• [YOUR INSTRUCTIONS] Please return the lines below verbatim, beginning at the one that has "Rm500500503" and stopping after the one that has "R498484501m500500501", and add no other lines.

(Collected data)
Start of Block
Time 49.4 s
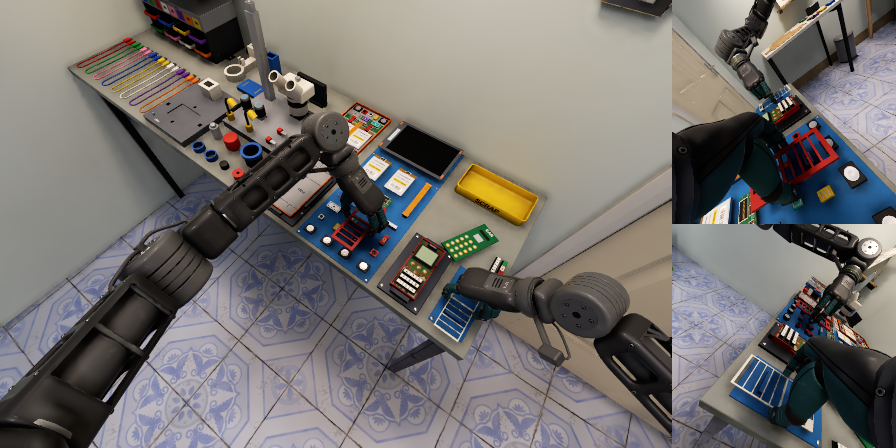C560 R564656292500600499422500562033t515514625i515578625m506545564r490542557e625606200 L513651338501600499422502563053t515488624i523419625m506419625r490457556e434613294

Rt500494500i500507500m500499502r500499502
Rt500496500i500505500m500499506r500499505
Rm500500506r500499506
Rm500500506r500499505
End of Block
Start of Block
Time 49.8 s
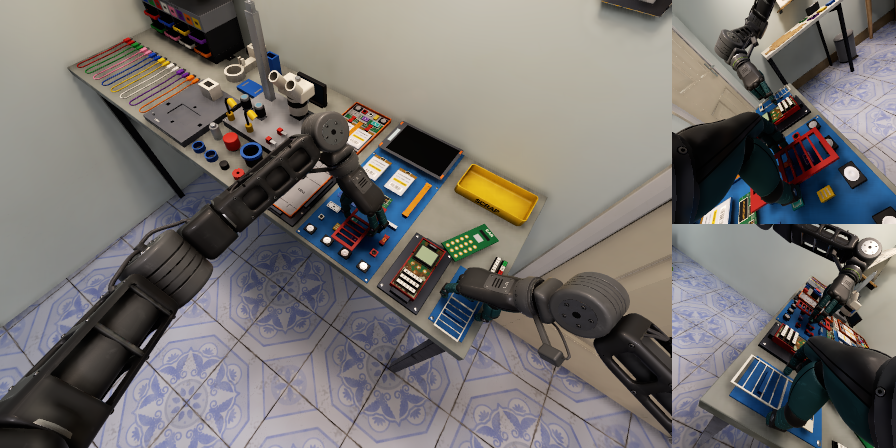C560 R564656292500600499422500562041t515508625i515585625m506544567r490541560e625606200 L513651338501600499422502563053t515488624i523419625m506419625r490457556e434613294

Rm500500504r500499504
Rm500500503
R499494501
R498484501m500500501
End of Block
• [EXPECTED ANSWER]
Rm500500503
R499494501
R498484501m500500501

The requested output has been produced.